Thread: Disallow redundant indexes
Hi, hackers Currently, PostgreSQL permits creating multiple indexes on the same columns in the same order for a table, potentially leading to redundant indexes. For example: CREATE INDEX ON t(id); CREATE INDEX ON t(id); While permitted, this leads to: - Increased storage consumption - Performance degradation (for data modification) - Maintenance overhead - Potential query optimizer confusion Oracle prevents this with an error like ORA-01408: such column list already indexed [1]. I propose that PostgreSQL prevent redundant index creation by: - Checking for identical existing indexes during CREATE INDEX. - Failing with an error (like Oracle's ORA-01408) if a duplicate is found. - Providing a GUC parameter (allow_redundant_indexes) to control this. This change would: - Prevent accidental redundancy - Optimize storage - Improve performance - Simplify maintenance - Enhance efficiency and user flexibility I’d love to hear your feedback or suggestions for improvement. [1] https://docs.oracle.com/en/error-help/db/ora-01408/?r=19c -- Regrads, Japin Li
On Thu, 24 Apr 2025 at 21:27, Japin Li <japinli@hotmail.com> wrote: > I propose that PostgreSQL prevent redundant index creation by: > > - Checking for identical existing indexes during CREATE INDEX. > - Failing with an error (like Oracle's ORA-01408) if a duplicate is found. > - Providing a GUC parameter (allow_redundant_indexes) to control this. > I’d love to hear your feedback or suggestions for improvement. Sounds like pointless nannying to me. Also, we don't want GUCs that change the way things work. It's too annoying for application developers. I don't have a complete picture of the history of it, but I believe we still have quite a mess as a result of some GUC-dependent behaviour. Check the mess around backslash_quote, standard_conforming_strings and escape_string_warning. In any case, who are we to define what a duplicate index is? Would creating a hash index on a column that's already part of a btree index be disallowed? How about creating an index on (col1) when there's already an index on (col1,col2)? One person might think that's a waste of space, and someone else might think it's useful to have the (col1) index to support faster index-only scans when only that column is needed. I get that we have REINDEX CONCURRENTLY now and there's less of a need to recreate another duplicate index CONCURRENTLY before dropping the old one, but aren't there still reasons to create a duplicate index concurrently, e.g to move an index to another tablespace without blocking queries. If you want to do this, then maybe just write some query that looks at pg_index to find duplicates and stick it on the wiki. Anyone who cares enough about this can run that to check. Oh wait, someone did that already, see [1]. David [1] https://wiki.postgresql.org/wiki/Index_Maintenance#Duplicate_indexes
On Thu, Apr 24, 2025 at 7:31 AM David Rowley <dgrowleyml@gmail.com> wrote:
On Thu, 24 Apr 2025 at 21:27, Japin Li <japinli@hotmail.com> wrote:
> I propose that PostgreSQL prevent redundant index creation by:
In any case, who are we to define what a duplicate index is?

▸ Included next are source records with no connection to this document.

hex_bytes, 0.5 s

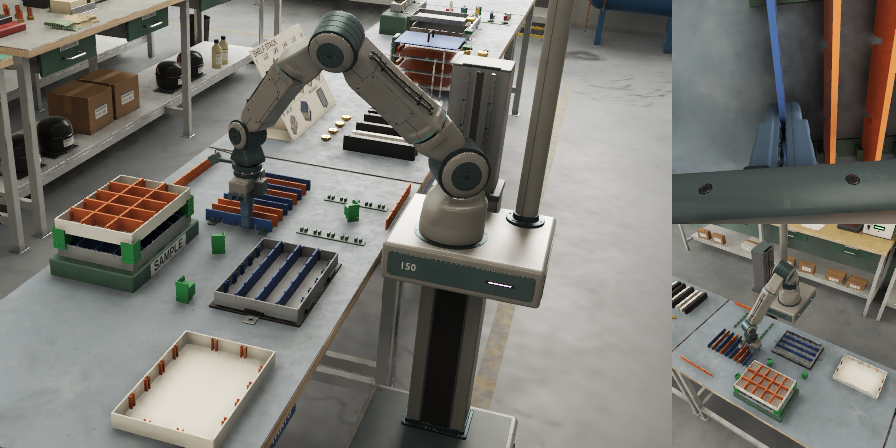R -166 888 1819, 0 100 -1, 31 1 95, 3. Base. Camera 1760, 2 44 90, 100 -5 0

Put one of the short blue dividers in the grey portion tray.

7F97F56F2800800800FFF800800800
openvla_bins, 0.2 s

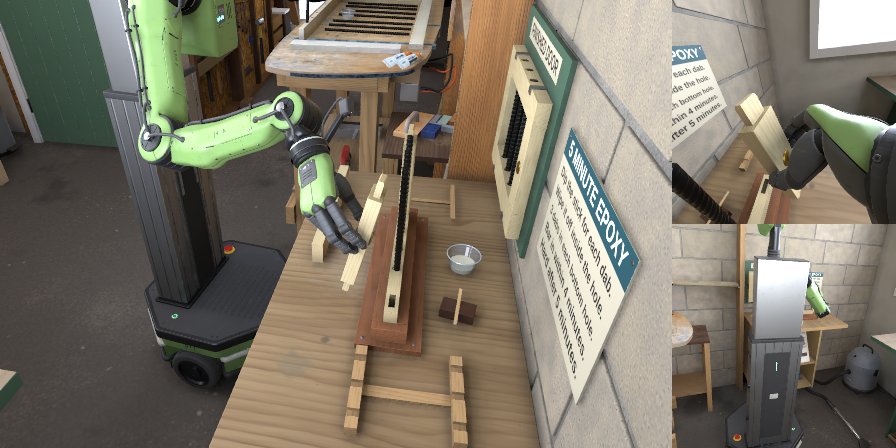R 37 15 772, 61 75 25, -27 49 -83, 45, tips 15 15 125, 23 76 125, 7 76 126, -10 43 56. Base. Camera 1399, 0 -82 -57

I think this part is easier than you make it sound: everything (except the name) is exactly the same as an existing index. That's the 99% case we are trying to catch here.

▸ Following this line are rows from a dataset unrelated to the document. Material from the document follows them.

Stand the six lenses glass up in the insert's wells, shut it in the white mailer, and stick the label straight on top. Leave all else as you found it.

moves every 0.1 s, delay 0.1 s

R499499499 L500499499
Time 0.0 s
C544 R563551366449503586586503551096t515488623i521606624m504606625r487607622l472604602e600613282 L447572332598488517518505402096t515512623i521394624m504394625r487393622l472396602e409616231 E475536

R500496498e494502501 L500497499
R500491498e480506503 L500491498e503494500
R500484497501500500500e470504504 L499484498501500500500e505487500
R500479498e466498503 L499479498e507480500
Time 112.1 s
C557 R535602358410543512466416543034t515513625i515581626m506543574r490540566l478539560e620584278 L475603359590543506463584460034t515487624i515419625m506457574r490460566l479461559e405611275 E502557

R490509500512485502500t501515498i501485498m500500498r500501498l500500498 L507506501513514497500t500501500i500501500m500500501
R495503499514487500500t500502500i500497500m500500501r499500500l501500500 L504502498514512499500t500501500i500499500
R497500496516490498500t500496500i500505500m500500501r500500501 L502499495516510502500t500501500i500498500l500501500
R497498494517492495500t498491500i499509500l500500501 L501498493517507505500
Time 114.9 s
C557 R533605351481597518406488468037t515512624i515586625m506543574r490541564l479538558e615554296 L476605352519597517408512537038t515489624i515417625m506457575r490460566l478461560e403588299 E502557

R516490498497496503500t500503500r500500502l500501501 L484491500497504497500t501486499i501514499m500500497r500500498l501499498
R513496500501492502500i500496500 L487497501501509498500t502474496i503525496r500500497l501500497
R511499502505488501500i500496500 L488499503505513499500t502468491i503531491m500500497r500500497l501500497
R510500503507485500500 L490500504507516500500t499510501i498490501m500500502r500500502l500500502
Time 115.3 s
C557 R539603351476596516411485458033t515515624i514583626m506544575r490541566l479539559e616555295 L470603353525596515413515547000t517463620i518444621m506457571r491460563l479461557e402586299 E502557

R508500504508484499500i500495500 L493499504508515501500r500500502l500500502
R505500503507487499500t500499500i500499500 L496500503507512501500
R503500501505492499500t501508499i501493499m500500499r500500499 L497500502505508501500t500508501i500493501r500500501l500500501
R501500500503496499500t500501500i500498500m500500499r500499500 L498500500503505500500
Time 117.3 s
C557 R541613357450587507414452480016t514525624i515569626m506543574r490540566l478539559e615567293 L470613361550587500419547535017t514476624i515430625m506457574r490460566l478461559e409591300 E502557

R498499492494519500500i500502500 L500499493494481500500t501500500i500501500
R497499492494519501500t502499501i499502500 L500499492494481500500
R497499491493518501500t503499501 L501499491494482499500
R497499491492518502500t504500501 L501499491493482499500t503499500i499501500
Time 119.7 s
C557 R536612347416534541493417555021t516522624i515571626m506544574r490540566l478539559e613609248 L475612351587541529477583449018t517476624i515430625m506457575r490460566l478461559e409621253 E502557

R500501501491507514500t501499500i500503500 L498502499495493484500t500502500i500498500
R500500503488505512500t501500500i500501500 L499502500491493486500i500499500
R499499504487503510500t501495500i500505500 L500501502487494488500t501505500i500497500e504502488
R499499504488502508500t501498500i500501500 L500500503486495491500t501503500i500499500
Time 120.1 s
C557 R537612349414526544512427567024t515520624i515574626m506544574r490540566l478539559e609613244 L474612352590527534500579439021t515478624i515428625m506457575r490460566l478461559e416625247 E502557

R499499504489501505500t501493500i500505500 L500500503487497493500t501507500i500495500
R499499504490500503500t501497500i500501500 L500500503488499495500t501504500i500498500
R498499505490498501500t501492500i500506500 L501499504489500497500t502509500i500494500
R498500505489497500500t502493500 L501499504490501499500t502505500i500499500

I've had this idea before, and even wrote a quick POC at one point, but I had it simply throw a warning rather than an error. That avoids the need for any GUC, which I agree is not a good idea. And it still allows people to create a duplicate index if they really want to.
Cheers,
Greg
--
Crunchy Data - https://www.crunchydata.com
Enterprise Postgres Software Products & Tech Support
Hi, Greg and David Thank you for your feedback. On Thu, 24 Apr 2025 at 08:26, Greg Sabino Mullane <htamfids@gmail.com> wrote: > On Thu, Apr 24, 2025 at 7:31 AM David Rowley <dgrowleyml@gmail.com> wrote: > > On Thu, 24 Apr 2025 at 21:27, Japin Li <japinli@hotmail.com> wrote: > > I propose that PostgreSQL prevent redundant index creation by: > > > In any case, who are we to define what a duplicate index is? > You're absolutely right. Defining a duplicate index is indeed simpler than I initially described. > I think this part is easier than you make it sound: everything (except the name) is exactly the same as an existing > index. That's the 99% case we are trying to catch here. > As Greg pointed out, if everything except the name is identical to an existing index, it should be considered a duplicate in most cases (the 99% case). This is precisely the scenario I'm aiming to prevent. > I've had this idea before, and even wrote a quick POC at one point, but I had it simply throw a warning rather than an > error. That avoids the need for any GUC, which I agree is not a good idea. And it still allows people to create a > duplicate index if they really want to. > I also appreciate your suggestion regarding the GUC parameter. You've convinced me that a warning might be a more appropriate approach. A warning would still alert users to the potential issue of creating a redundant index, while allowing them to proceed if they have a specific reason to do so. -- Regrads, Japin Li
> I've had this idea before, and even wrote a quick POC at one point, but I had it simply throw a warning rather than an
> error. That avoids the need for any GUC, which I agree is not a good idea. And it still allows people to create a
> duplicate index if they really want to.
>
I also appreciate your suggestion regarding the GUC parameter. You've
convinced me that a warning might be a more appropriate approach. A warning
would still alert users to the potential issue of creating a redundant index,
while allowing them to proceed if they have a specific reason to do so.
+1 to a warning.
One reason they might want to create a duplicate index is to reduce index bloat, especially on partial indexes. Granted, we've had REINDEX CONCURRENTLY since v12, but some reindexing workflows are older than that, and I've seen a few that put a "freshness date" into the index name as a hint to future DBAs about the urgency of the next reindexing. A canceled reindex concurrently could in the past (and maybe still can) leave an invalid index of indeterminate name, and therefore harder to clean up, so that's a possible reason to prefer duplicate-then-swap index creation over reindex.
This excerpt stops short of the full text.